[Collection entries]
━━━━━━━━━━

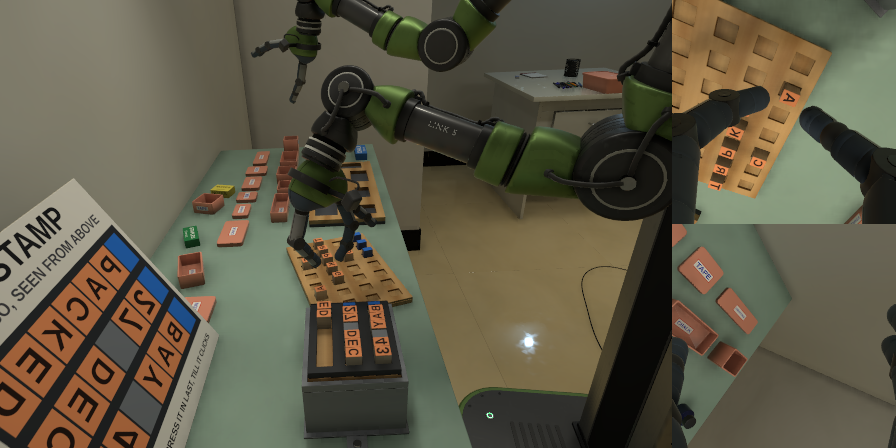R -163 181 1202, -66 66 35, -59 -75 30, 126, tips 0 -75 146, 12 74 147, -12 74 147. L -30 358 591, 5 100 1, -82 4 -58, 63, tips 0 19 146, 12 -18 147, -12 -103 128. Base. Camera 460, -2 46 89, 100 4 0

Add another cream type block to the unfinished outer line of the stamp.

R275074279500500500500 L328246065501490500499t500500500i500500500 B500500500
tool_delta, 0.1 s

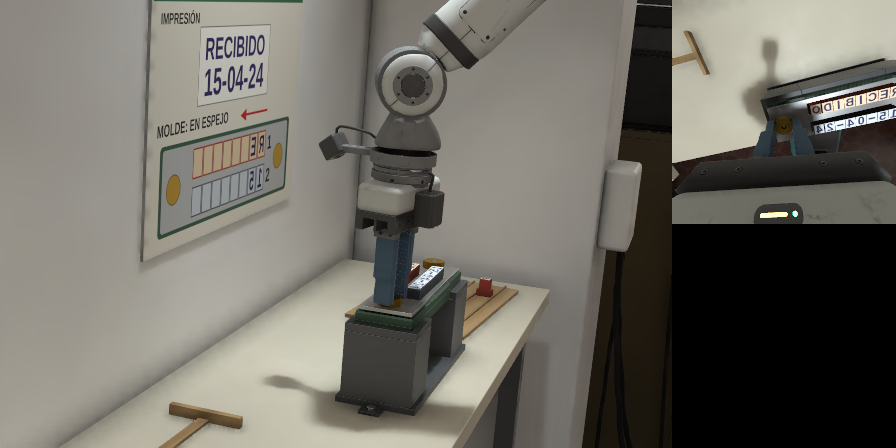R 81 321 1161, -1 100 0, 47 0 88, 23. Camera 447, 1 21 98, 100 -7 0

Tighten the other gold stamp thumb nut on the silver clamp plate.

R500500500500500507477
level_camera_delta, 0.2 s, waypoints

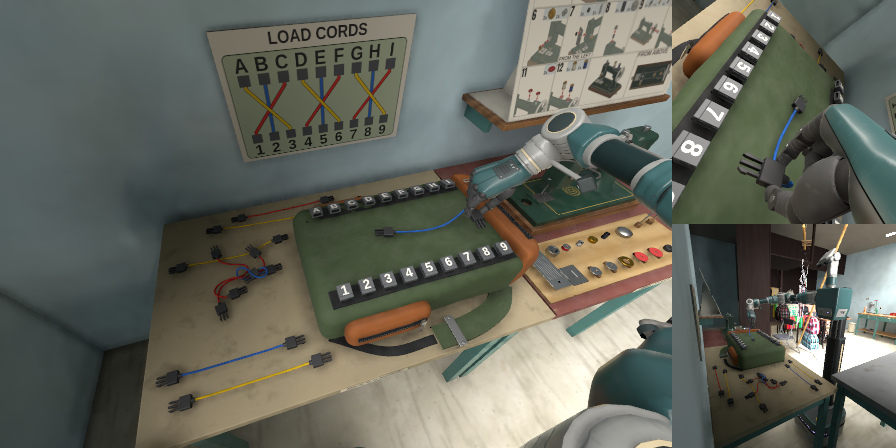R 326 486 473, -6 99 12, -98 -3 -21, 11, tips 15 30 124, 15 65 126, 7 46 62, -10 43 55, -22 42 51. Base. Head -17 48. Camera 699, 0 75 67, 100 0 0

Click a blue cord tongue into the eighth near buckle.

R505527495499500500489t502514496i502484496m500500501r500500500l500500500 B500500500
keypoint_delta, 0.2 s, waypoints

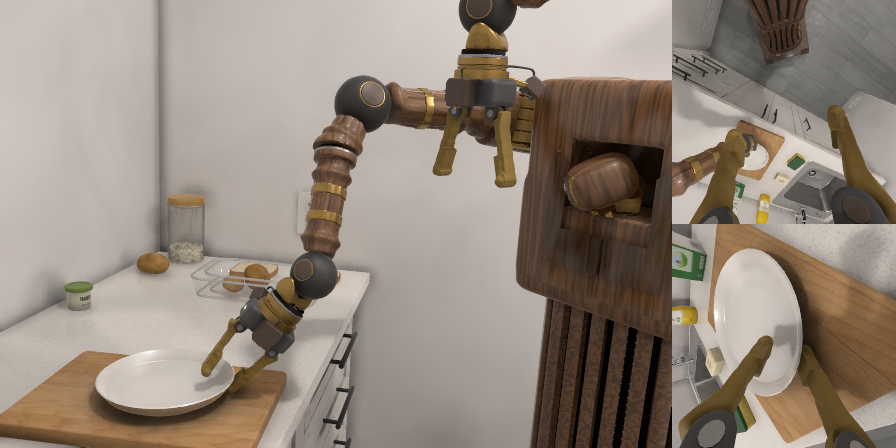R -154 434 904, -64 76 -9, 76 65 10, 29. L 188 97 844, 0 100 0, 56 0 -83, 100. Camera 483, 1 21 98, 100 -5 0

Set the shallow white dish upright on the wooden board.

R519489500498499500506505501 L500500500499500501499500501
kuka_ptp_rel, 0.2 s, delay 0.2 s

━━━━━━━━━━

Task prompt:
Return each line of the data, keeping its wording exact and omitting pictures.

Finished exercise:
R -163 181 1202, -66 66 35, -59 -75 30, 126, tips 0 -75 146, 12 74 147, -12 74 147. L -30 358 591, 5 100 1, -82 4 -58, 63, tips 0 19 146, 12 -18 147, -12 -103 128. Base. Camera 460, -2 46 89, 100 4 0

Add another cream type block to the unfinished outer line of the stamp.

R275074279500500500500 L328246065501490500499t500500500i500500500 B500500500
tool_delta, 0.1 s

R 81 321 1161, -1 100 0, 47 0 88, 23. Camera 447, 1 21 98, 100 -7 0

Tighten the other gold stamp thumb nut on the silver clamp plate.

R500500500500500507477
level_camera_delta, 0.2 s, waypoints

R 326 486 473, -6 99 12, -98 -3 -21, 11, tips 15 30 124, 15 65 126, 7 46 62, -10 43 55, -22 42 51. Base. Head -17 48. Camera 699, 0 75 67, 100 0 0

Click a blue cord tongue into the eighth near buckle.

R505527495499500500489t502514496i502484496m500500501r500500500l500500500 B500500500
keypoint_delta, 0.2 s, waypoints

R -154 434 904, -64 76 -9, 76 65 10, 29. L 188 97 844, 0 100 0, 56 0 -83, 100. Camera 483, 1 21 98, 100 -5 0

Set the shallow white dish upright on the wooden board.

R519489500498499500506505501 L500500500499500501499500501
kuka_ptp_rel, 0.2 s, delay 0.2 s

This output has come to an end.